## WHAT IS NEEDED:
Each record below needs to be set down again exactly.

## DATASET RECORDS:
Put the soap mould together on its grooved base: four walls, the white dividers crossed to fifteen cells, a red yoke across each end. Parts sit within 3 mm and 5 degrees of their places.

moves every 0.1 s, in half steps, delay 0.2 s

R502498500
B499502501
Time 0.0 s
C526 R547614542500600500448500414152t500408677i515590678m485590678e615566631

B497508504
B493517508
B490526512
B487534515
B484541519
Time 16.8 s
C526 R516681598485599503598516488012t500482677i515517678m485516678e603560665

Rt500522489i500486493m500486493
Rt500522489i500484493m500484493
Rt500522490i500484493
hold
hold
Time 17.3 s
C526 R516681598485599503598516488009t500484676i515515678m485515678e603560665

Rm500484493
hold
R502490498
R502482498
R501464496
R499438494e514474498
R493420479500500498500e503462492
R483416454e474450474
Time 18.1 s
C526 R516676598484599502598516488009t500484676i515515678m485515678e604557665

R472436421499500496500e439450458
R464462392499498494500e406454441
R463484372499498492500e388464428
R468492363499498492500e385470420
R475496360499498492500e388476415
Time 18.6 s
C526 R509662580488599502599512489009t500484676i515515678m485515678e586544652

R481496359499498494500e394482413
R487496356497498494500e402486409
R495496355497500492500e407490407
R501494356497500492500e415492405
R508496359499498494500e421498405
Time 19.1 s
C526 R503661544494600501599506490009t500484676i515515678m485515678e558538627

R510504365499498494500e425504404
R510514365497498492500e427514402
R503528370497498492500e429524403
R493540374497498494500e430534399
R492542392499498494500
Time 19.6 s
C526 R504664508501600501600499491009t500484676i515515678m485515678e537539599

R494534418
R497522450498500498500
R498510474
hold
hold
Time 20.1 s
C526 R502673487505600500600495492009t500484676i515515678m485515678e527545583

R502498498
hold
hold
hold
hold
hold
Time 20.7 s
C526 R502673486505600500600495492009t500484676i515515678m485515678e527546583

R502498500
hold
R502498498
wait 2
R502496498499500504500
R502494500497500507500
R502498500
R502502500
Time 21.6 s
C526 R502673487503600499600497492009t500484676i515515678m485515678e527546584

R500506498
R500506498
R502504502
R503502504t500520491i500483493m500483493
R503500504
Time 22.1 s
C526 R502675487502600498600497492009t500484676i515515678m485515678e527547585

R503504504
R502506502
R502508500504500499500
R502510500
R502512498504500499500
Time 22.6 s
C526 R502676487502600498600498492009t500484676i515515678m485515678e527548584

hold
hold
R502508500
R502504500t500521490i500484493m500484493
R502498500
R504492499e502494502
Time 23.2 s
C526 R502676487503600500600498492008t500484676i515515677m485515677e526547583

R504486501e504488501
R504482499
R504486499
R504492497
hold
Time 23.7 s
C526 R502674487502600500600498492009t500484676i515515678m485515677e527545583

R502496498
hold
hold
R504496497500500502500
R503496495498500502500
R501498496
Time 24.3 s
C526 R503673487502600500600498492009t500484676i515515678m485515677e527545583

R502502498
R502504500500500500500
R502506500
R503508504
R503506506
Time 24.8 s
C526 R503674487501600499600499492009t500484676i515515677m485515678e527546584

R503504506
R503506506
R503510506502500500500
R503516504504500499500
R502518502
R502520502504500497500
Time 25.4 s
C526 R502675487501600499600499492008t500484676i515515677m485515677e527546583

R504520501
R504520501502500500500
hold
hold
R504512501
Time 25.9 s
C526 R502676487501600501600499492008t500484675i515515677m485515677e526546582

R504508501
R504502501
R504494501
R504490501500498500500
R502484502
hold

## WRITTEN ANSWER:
Put the soap mould together on its grooved base: four walls, the white dividers crossed to fifteen cells, a red yoke across each end. Parts sit within 3 mm and 5 degrees of their places.

moves every 0.1 s, in half steps, delay 0.2 s

R502498500
B499502501
Time 0.0 s
C526 R547614542500600500448500414152t500408677i515590678m485590678e615566631

B497508504
B493517508
B490526512
B487534515
B484541519
Time 16.8 s
C526 R516681598485599503598516488012t500482677i515517678m485516678e603560665

Rt500522489i500486493m500486493
Rt500522489i500484493m500484493
Rt500522490i500484493
hold
hold
Time 17.3 s
C526 R516681598485599503598516488009t500484676i515515678m485515678e603560665

Rm500484493
hold
R502490498
R502482498
R501464496
R499438494e514474498
R493420479500500498500e503462492
R483416454e474450474
Time 18.1 s
C526 R516676598484599502598516488009t500484676i515515678m485515678e604557665

R472436421499500496500e439450458
R464462392499498494500e406454441
R463484372499498492500e388464428
R468492363499498492500e385470420
R475496360499498492500e388476415
Time 18.6 s
C526 R509662580488599502599512489009t500484676i515515678m485515678e586544652

R481496359499498494500e394482413
R487496356497498494500e402486409
R495496355497500492500e407490407
R501494356497500492500e415492405
R508496359499498494500e421498405
Time 19.1 s
C526 R503661544494600501599506490009t500484676i515515678m485515678e558538627

R510504365499498494500e425504404
R510514365497498492500e427514402
R503528370497498492500e429524403
R493540374497498494500e430534399
R492542392499498494500
Time 19.6 s
C526 R504664508501600501600499491009t500484676i515515678m485515678e537539599

R494534418
R497522450498500498500
R498510474
hold
hold
Time 20.1 s
C526 R502673487505600500600495492009t500484676i515515678m485515678e527545583

R502498498
hold
hold
hold
hold
hold
Time 20.7 s
C526 R502673486505600500600495492009t500484676i515515678m485515678e527546583

R502498500
hold
R502498498
wait 2
R502496498499500504500
R502494500497500507500
R502498500
R502502500
Time 21.6 s
C526 R502673487503600499600497492009t500484676i515515678m485515678e527546584

R500506498
R500506498
R502504502
R503502504t500520491i500483493m500483493
R503500504
Time 22.1 s
C526 R502675487502600498600497492009t500484676i515515678m485515678e527547585

R503504504
R502506502
R502508500504500499500
R502510500
R502512498504500499500
Time 22.6 s
C526 R502676487502600498600498492009t500484676i515515678m485515678e527548584

hold
hold
R502508500
R502504500t500521490i500484493m500484493
R502498500
R504492499e502494502
Time 23.2 s
C526 R502676487503600500600498492008t500484676i515515677m485515677e526547583

R504486501e504488501
R504482499
R504486499
R504492497
hold
Time 23.7 s
C526 R502674487502600500600498492009t500484676i515515678m485515677e527545583

R502496498
hold
hold
R504496497500500502500
R503496495498500502500
R501498496
Time 24.3 s
C526 R503673487502600500600498492009t500484676i515515678m485515677e527545583

R502502498
R502504500500500500500
R502506500
R503508504
R503506506
Time 24.8 s
C526 R503674487501600499600499492009t500484676i515515677m485515678e527546584

R503504506
R503506506
R503510506502500500500
R503516504504500499500
R502518502
R502520502504500497500
Time 25.4 s
C526 R502675487501600499600499492008t500484676i515515677m485515677e527546583

R504520501
R504520501502500500500
hold
hold
R504512501
Time 25.9 s
C526 R502676487501600501600499492008t500484675i515515677m485515677e526546582

R504508501
R504502501
R504494501
R504490501500498500500
R502484502
hold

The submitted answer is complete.